Berlin

BVG plant Neugestaltung ihres Angebots

Im Frühherbst 2003 begannen bei der BVG die Arbeiten an dem Projekt Angebotsoptimierung, mit dem sich die BVG eine größere Neugestaltung von Netz und Fahrplan-Angebot vorgenommen hat. Das Vorhaben ist Teil des „Lenkrad” genannten Sanierungsprogramms für die BVG, das unter dem seit 2002 amtierenden neuen Vorstandsvorsitzenden, Herrn Graf von Arnim, aufgelegt wurde.

Das Projekt Angebotsoptimierung unterscheidet sich von der Mehrzahl der Lenkrad - Vorhaben dadurch, dass es auch Erlössteigerungen zum Ziel hat. Dass die Angebotsoptimierung gleichzeitig auch Kostensenkungen erzielen soll, zeigt den ehrgeizigen Anspruch des Vorhabens. Das Projekt gliedert sich im Wesentlichen in die drei Teile Analysen, strategische Netzplanung und Detailplanung, wobei unter Letzterem die konkrete Neuplanung von Netz und Fahrplan verstanden wird.
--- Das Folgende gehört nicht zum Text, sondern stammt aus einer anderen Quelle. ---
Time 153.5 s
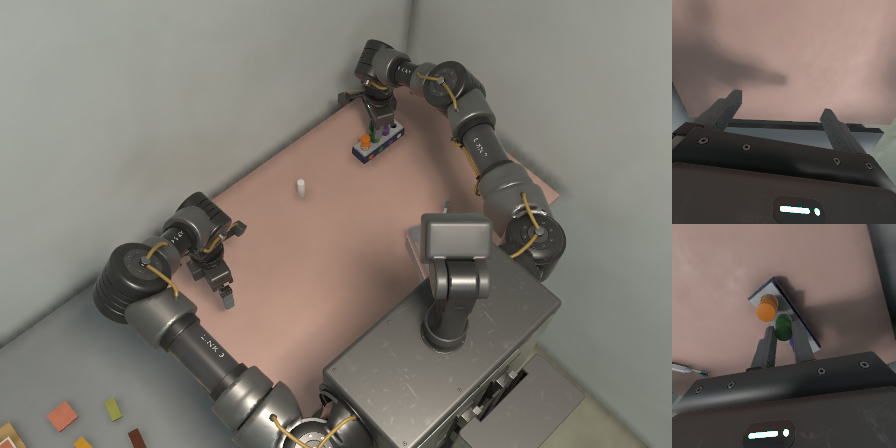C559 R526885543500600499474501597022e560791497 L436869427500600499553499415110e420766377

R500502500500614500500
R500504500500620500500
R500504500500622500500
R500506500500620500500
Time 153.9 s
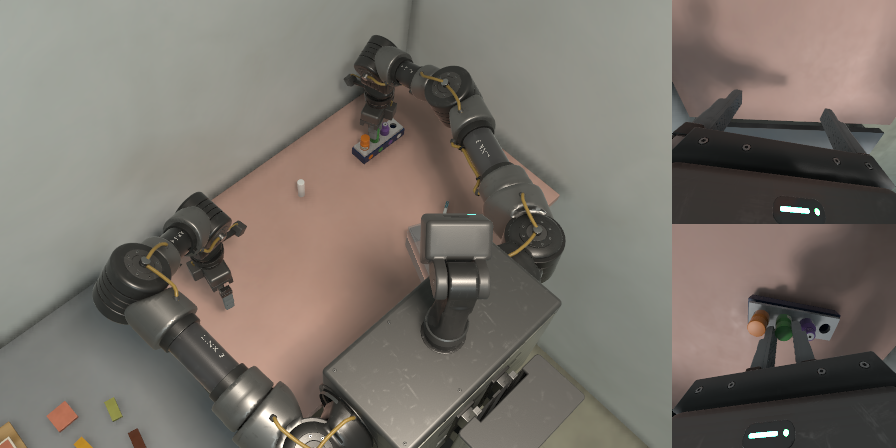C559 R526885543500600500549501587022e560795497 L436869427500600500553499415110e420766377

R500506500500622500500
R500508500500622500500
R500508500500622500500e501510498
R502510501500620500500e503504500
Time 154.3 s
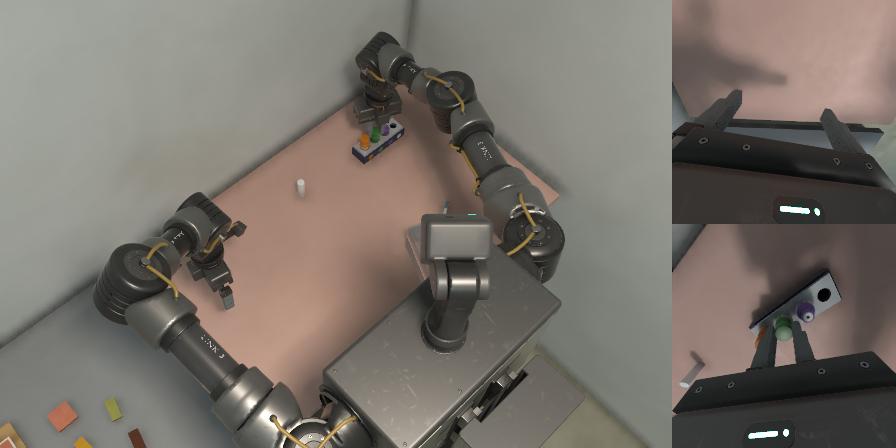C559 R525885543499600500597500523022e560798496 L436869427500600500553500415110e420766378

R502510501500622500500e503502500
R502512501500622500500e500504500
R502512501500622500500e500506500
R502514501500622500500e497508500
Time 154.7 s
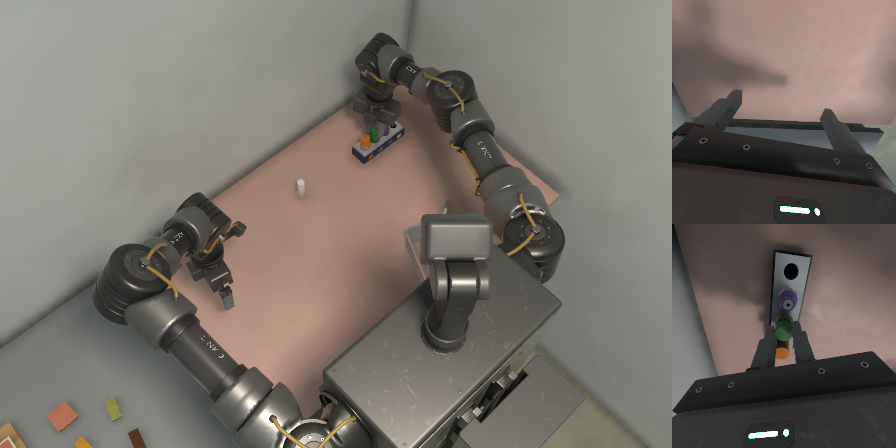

In diesem Artikel sollen die Ergebnisse der Analysen vorgestellt werden, ein zweiter wird im nächsten SIGNAL die Planungen vorstellen.

Analysen

Mit Analysen zu Kunden-Anforderungen an den ÖPNV, zur Wettbewerbssituation OPNV - MIV (Motorisierter Individualverkehr) in Berlin und zur Auslastung der von ihr betriebenen Verkehrsmittel erweiterte die BVG ihre Datengrundlagen, die von Experten im bundesweiten Vergleich bereits heute als gut eingeschätzt werden.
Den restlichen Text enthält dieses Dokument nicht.